Beck afirma que o presidente eleito contou “uma outra história ao mercado”, inclusive em conversas privadas. “A sinalização foi de um Lula igual ao seu primeiro mandato em 2002, com respeito ao tripé macroeconômico e promessa de uma equipe técnica, ortodoxa.
Há uma ala do mercado que acredita que os discursos recentes mais inflamados do presidente eleito faz parte da negociação da PEC da Transição”, salientou. 

A PEC ainda não reuniu consenso para começar a tramitar no Senado. Dentre as medidas incluídas na PEC estão a manutenção do Auxílio Brasil em R$ 600 e demais promessas financeiras feitas por Lula, como o aumento real do salário mínimo (de 1,3% a 1,4%). Segundo contas internas da equipe do presidente eleito, o valor estimado para todos esses gastos deve ficar em torno de R$ 200 bilhões.

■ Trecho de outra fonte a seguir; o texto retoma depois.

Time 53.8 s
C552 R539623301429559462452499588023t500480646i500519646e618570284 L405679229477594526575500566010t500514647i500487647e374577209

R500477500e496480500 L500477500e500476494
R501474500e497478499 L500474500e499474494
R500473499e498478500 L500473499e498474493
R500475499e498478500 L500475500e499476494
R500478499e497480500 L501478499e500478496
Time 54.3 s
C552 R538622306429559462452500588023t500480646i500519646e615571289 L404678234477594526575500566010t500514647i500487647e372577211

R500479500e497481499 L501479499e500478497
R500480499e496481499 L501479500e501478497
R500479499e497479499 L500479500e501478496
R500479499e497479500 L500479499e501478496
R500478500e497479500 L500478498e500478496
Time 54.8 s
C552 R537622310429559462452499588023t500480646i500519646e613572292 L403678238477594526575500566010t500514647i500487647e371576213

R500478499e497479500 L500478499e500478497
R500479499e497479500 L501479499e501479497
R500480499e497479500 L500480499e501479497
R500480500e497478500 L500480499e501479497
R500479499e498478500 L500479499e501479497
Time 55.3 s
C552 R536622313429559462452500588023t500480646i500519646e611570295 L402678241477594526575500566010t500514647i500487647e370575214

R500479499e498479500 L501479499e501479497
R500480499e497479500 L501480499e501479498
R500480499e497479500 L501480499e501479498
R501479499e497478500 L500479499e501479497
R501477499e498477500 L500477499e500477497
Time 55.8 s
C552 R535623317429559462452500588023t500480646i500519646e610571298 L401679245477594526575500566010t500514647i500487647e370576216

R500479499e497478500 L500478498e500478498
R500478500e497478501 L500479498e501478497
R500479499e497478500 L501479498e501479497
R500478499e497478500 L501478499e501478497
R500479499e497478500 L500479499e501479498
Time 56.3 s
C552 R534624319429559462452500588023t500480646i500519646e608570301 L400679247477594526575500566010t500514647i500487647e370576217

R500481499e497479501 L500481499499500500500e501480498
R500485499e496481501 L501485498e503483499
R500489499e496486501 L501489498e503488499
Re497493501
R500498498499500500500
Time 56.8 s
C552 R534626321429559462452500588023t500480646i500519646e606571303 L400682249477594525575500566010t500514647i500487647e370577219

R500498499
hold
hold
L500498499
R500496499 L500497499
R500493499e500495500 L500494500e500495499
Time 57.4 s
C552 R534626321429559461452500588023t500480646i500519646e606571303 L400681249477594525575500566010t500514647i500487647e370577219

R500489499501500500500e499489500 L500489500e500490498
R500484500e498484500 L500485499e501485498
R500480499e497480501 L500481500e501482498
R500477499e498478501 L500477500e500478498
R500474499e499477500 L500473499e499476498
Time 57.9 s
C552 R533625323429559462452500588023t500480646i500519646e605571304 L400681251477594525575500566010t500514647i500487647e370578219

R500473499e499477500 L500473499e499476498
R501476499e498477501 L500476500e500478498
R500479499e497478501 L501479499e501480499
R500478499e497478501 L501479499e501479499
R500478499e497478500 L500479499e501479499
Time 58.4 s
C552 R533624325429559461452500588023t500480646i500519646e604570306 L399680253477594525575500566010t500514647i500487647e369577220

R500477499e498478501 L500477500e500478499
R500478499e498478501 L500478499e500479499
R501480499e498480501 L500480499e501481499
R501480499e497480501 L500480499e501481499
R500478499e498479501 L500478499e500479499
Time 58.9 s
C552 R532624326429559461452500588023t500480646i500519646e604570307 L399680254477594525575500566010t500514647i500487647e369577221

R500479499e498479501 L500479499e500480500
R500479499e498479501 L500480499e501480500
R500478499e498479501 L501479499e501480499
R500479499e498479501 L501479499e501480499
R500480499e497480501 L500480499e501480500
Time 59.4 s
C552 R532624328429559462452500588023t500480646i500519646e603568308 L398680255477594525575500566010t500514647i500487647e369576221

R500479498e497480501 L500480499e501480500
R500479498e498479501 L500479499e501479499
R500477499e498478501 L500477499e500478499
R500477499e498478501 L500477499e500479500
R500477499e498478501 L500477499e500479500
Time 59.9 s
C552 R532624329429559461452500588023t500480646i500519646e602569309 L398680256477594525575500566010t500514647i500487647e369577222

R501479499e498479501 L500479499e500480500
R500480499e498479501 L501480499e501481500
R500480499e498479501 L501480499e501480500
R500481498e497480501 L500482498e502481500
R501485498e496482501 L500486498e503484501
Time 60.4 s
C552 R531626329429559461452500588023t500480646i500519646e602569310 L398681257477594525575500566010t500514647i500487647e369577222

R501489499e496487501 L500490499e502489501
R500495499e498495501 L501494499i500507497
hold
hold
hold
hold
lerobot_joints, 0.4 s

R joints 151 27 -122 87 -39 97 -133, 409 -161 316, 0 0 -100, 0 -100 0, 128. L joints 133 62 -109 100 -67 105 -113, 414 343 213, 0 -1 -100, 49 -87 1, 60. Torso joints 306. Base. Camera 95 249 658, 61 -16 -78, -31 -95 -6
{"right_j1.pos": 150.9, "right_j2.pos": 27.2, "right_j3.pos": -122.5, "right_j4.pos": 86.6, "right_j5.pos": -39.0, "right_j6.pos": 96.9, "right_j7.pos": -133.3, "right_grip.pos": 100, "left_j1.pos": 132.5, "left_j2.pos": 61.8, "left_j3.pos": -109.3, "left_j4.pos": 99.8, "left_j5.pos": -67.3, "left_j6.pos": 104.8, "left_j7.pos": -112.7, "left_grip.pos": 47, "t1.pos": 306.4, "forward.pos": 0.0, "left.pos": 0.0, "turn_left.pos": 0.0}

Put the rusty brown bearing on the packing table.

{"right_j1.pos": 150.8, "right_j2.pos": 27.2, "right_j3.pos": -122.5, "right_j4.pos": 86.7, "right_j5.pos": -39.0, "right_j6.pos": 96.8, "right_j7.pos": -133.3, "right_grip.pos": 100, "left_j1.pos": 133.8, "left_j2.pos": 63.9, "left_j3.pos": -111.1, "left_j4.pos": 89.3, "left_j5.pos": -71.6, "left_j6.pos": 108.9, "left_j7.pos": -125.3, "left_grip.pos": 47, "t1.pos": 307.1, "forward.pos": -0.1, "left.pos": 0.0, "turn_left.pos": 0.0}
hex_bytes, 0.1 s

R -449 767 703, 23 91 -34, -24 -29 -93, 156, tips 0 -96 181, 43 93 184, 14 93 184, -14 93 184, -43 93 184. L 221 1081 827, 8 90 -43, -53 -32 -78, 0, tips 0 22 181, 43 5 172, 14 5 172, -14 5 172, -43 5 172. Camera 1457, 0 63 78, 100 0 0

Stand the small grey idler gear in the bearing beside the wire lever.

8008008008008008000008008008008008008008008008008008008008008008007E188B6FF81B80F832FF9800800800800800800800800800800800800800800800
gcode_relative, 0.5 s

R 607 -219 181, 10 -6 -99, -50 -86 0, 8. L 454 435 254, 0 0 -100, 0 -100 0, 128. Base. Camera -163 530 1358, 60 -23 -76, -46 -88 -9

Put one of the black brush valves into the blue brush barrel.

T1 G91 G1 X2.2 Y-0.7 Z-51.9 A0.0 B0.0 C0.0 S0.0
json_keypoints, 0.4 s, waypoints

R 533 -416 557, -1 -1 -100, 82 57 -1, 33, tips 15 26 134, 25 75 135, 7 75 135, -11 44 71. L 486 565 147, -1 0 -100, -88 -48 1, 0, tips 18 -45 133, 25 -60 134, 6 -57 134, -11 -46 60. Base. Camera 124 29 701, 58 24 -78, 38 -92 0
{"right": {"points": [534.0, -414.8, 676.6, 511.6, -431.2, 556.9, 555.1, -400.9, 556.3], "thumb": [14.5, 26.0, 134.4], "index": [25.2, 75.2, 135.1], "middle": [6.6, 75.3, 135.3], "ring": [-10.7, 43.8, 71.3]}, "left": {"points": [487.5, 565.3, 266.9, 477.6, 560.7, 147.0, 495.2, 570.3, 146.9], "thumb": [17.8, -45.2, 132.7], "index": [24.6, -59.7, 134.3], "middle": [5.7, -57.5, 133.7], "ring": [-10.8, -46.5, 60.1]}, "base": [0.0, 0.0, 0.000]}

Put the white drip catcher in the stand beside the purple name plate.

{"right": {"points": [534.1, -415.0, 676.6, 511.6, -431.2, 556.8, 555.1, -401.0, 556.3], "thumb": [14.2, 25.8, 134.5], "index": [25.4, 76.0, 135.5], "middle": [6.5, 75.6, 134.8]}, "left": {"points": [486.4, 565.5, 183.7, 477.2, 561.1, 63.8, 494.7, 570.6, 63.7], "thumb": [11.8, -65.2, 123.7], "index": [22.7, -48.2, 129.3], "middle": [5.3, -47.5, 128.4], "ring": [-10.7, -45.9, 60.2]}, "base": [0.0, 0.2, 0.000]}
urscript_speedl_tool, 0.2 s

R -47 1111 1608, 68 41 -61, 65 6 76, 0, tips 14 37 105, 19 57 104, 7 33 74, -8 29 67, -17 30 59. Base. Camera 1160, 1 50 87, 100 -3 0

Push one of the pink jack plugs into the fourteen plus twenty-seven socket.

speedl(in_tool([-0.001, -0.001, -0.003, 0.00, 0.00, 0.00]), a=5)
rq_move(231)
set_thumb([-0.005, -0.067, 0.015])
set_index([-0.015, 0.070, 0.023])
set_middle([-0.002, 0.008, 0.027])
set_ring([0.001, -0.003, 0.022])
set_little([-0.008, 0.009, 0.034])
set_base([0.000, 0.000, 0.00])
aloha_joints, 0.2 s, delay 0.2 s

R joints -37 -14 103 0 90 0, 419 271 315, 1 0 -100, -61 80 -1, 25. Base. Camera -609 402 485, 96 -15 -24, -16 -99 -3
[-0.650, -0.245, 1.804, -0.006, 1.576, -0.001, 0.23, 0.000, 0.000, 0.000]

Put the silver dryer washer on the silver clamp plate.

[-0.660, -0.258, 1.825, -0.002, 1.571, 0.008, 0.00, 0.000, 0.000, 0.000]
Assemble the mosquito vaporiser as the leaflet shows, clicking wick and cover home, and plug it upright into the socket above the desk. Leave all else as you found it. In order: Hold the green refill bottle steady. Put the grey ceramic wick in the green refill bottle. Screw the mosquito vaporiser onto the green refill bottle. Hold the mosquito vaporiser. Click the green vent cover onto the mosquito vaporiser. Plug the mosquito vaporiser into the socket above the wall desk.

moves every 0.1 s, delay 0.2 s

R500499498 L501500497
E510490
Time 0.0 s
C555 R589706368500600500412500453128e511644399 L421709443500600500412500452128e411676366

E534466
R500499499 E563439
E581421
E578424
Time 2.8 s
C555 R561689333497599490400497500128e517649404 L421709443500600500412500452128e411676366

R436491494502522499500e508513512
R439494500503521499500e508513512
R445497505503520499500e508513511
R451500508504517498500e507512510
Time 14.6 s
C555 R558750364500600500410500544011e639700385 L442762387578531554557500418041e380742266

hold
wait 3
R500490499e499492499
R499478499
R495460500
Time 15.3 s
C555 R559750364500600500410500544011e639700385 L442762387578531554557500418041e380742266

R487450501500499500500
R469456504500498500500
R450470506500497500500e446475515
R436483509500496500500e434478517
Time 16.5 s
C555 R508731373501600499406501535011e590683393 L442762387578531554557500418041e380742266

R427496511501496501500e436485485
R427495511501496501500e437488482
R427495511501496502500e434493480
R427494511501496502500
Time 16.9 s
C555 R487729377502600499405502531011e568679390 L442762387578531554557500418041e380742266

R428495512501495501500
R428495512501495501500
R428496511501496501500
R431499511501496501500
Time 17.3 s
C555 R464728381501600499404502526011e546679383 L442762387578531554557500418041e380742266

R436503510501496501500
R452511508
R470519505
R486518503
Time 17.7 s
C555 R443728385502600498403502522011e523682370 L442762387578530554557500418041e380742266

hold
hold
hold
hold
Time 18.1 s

Desenho da PEC da Transição é correto, diz cientista-político

Coordenador da graduação de Relações Internacionais do Ibmec-RJ e cientista político, José Niemeyer avalia que o PT não deveria se mostrar dependente do Centrão, e que o desenho da PEC é correto por precisar de mais tempo para o auxílio. 

“Vai ter que mexer na Constituição, mas acho que o errado é como está se negociando. Está mostrando muita fragilidade ao se mostrar muito dependente a esse grupo chamado de ‘Centrão’. Eles não tem essa força toda que acham que tem. O governo petista deveria ter um candidato à presidência da Câmara, eles têm força para isso. Dá para competir com o Centrão”, apontou Niemeyer. 

Para ele, as declarações de Lula aconteceram mais para acalmar uma ala petista, mas que o futuro presidente deverá se relacionar bem com o mercado financeiro. 

“As declarações são mais para petistas verem, do que para o mercado. Depois ele se resolve com os petistas. Lula nunca foi de esquerda e sempre foi muito bem na questão de lidar com os diferentes dele. Ele ganhou a eleição sem o PT, segundo a minha análise”, afirmou o professor. 

“São quatro anos de autorização para gastar e isso dará impacto no orçamento. Os agentes do mercado financeiro têm muito receio de um governo gastador, pois seria muito ruim para a economia real. O mercado não trabalha muito com o que está acontecendo hoje, mas para os dias seguintes, então uma pec autorizando gastos incomoda a agenda do mercado financeiro”, completou Niemeyer. 

A “PEC da Transição” precisa ser aprovada para que os parlamentares possam votar o orçamento de 2023. A Comissão Mista de Orçamento (CMO) trabalha com um cronograma que prevê a aprovação do Orçamento no Congresso até o dia 16 de dezembro. No entanto, o prazo máximo para votação do orçamento é 22 de dezembro, último dia antes do recesso parlamentar.